The AAP era's Graded Response Action Plan (GRAP) lapses drew judicial
fire, but the February 2025 elections shifted gears. The Bharatiya Janata Party
(BJP) swept 48 of 70 seats, installing Rekha Gupta as Chief Minister on
February 20. Environment Minister Ashish Sood and Health Minister Pankaj Kumar
Singh have intensified enforcement: special police units, violator premise
seals, drone surveillance, and nodal officers for GRAP. Recent Air Act
amendments weakening penalties prompted court calls for stricter deterrence.

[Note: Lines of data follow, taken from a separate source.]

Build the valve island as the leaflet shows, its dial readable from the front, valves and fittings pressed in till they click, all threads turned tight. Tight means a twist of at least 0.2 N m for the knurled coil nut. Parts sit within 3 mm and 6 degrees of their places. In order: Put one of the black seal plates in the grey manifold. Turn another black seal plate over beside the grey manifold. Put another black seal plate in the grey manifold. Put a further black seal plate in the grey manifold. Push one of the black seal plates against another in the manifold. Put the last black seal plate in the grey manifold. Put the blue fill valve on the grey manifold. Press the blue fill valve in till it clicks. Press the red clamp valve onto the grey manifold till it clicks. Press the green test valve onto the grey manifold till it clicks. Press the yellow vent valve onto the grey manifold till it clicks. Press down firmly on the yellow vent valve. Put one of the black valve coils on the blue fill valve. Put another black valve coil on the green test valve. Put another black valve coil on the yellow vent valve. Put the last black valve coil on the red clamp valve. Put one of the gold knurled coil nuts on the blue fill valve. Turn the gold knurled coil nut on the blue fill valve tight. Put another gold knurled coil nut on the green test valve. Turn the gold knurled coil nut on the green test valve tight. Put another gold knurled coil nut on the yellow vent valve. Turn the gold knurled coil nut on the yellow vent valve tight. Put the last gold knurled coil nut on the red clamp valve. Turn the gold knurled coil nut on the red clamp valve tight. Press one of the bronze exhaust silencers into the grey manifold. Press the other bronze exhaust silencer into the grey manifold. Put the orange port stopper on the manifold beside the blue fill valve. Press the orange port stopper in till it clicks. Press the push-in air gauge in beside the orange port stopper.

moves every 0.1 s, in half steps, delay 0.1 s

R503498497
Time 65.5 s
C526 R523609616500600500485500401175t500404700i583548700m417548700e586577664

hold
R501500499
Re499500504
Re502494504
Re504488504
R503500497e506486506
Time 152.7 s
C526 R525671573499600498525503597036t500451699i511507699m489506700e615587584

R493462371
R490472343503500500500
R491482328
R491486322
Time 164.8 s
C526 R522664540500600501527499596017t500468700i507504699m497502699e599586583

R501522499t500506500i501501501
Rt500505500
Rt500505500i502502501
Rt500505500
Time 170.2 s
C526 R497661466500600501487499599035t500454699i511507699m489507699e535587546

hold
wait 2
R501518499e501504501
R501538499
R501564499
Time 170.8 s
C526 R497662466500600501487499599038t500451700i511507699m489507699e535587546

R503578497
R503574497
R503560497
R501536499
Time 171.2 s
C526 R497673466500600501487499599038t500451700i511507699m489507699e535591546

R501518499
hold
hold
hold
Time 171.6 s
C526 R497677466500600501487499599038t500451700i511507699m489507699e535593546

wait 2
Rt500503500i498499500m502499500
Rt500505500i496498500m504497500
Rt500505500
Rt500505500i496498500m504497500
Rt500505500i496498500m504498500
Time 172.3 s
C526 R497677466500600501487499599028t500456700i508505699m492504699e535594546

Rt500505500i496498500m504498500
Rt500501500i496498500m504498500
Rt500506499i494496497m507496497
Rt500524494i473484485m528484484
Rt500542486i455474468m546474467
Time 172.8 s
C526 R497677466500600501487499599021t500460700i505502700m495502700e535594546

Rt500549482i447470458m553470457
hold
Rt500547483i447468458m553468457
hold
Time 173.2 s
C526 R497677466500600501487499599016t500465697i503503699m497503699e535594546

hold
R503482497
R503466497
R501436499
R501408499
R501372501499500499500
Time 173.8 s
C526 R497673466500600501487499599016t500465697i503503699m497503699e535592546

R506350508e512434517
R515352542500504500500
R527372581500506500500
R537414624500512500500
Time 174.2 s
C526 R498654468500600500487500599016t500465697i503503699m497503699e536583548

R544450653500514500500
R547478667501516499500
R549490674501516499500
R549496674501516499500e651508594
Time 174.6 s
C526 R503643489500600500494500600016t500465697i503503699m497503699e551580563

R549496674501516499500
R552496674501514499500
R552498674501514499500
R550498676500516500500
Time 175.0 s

2025 Pivot: BJP's Pragmatism Meets Court Scrutiny
The new BJP administration has balanced rigor with realism. Ahead of
Diwali 2025, Sood's team has pushed tech driven monitoring while supporting
limited green cracker trials. In September-October 2025 hearings, Chief Justice
B.R. Gavai challenged Delhi's "elite" favoritism, advocating a
pan-India framework for equitable air quality.
On October 10, a bench including CJI Gavai and Justice K. Vinod Chandran
reserved orders on allowing NEERI/PESO certified green crackers for five days,
with QR app verification, licensed vendors only, and timed slots. Solicitor
General Tushar Mehta urged moderation, citing amicus curiae data showing
negligible long term AQI harm from controlled use. Environmentalists counter
with health perils, but Sood emphasizes chemical inspections to curb smuggling.
This "trial basis" could extend to events like weddings,
marking a thaw from the April ban's absolutism.